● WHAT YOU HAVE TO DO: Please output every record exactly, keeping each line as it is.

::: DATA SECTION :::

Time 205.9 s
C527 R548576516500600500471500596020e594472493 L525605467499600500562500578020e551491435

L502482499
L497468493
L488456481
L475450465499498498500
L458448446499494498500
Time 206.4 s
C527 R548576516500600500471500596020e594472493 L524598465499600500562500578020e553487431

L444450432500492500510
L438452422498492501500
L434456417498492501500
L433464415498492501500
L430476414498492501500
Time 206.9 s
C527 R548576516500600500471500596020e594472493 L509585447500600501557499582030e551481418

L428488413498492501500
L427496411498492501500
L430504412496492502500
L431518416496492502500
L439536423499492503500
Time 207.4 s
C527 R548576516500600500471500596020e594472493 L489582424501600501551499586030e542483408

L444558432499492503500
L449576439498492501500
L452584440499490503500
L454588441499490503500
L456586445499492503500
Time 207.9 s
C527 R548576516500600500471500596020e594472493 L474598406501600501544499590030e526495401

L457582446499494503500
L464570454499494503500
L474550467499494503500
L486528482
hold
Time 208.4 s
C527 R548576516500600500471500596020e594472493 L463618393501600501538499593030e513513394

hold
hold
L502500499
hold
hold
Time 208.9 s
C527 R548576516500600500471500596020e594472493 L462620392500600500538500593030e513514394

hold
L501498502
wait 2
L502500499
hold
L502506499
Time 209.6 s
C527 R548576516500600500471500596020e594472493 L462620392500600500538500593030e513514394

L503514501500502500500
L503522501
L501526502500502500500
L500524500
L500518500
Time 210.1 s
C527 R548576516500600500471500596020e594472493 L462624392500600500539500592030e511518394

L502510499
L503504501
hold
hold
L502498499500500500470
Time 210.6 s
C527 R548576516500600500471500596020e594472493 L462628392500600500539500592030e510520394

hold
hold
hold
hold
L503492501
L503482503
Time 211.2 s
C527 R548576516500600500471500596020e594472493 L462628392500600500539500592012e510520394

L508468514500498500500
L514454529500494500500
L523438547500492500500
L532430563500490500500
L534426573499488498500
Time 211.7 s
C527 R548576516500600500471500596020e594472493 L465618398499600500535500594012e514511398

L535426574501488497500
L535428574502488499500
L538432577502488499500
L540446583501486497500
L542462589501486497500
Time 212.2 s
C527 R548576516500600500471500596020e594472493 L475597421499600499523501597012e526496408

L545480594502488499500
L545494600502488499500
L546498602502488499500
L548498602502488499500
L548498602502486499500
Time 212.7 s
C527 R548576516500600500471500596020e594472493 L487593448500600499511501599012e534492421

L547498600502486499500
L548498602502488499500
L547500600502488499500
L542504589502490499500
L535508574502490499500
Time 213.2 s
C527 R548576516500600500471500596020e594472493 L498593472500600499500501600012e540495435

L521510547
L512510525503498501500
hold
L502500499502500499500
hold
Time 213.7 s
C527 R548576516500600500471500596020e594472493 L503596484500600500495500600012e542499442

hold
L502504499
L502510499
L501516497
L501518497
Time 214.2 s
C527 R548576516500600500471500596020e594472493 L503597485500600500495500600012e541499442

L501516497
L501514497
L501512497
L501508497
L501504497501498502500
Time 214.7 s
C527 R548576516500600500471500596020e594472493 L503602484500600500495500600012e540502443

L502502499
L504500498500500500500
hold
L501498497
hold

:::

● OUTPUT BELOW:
Time 205.9 s
C527 R548576516500600500471500596020e594472493 L525605467499600500562500578020e551491435

L502482499
L497468493
L488456481
L475450465499498498500
L458448446499494498500
Time 206.4 s
C527 R548576516500600500471500596020e594472493 L524598465499600500562500578020e553487431

L444450432500492500510
L438452422498492501500
L434456417498492501500
L433464415498492501500
L430476414498492501500
Time 206.9 s
C527 R548576516500600500471500596020e594472493 L509585447500600501557499582030e551481418

L428488413498492501500
L427496411498492501500
L430504412496492502500
L431518416496492502500
L439536423499492503500
Time 207.4 s
C527 R548576516500600500471500596020e594472493 L489582424501600501551499586030e542483408

L444558432499492503500
L449576439498492501500
L452584440499490503500
L454588441499490503500
L456586445499492503500
Time 207.9 s
C527 R548576516500600500471500596020e594472493 L474598406501600501544499590030e526495401

L457582446499494503500
L464570454499494503500
L474550467499494503500
L486528482
hold
Time 208.4 s
C527 R548576516500600500471500596020e594472493 L463618393501600501538499593030e513513394

hold
hold
L502500499
hold
hold
Time 208.9 s
C527 R548576516500600500471500596020e594472493 L462620392500600500538500593030e513514394

hold
L501498502
wait 2
L502500499
hold
L502506499
Time 209.6 s
C527 R548576516500600500471500596020e594472493 L462620392500600500538500593030e513514394

L503514501500502500500
L503522501
L501526502500502500500
L500524500
L500518500
Time 210.1 s
C527 R548576516500600500471500596020e594472493 L462624392500600500539500592030e511518394

L502510499
L503504501
hold
hold
L502498499500500500470
Time 210.6 s
C527 R548576516500600500471500596020e594472493 L462628392500600500539500592030e510520394

hold
hold
hold
hold
L503492501
L503482503
Time 211.2 s
C527 R548576516500600500471500596020e594472493 L462628392500600500539500592012e510520394

L508468514500498500500
L514454529500494500500
L523438547500492500500
L532430563500490500500
L534426573499488498500
Time 211.7 s
C527 R548576516500600500471500596020e594472493 L465618398499600500535500594012e514511398

L535426574501488497500
L535428574502488499500
L538432577502488499500
L540446583501486497500
L542462589501486497500
Time 212.2 s
C527 R548576516500600500471500596020e594472493 L475597421499600499523501597012e526496408

L545480594502488499500
L545494600502488499500
L546498602502488499500
L548498602502488499500
L548498602502486499500
Time 212.7 s
C527 R548576516500600500471500596020e594472493 L487593448500600499511501599012e534492421

L547498600502486499500
L548498602502488499500
L547500600502488499500
L542504589502490499500
L535508574502490499500
Time 213.2 s
C527 R548576516500600500471500596020e594472493 L498593472500600499500501600012e540495435

L521510547
L512510525503498501500
hold
L502500499502500499500
hold
Time 213.7 s
C527 R548576516500600500471500596020e594472493 L503596484500600500495500600012e542499442

hold
L502504499
L502510499
L501516497
L501518497
Time 214.2 s
C527 R548576516500600500471500596020e594472493 L503597485500600500495500600012e541499442

L501516497
L501514497
L501512497
L501508497
L501504497501498502500
Time 214.7 s
C527 R548576516500600500471500596020e594472493 L503602484500600500495500600012e540502443

L502502499
L504500498500500500500
hold
L501498497
hold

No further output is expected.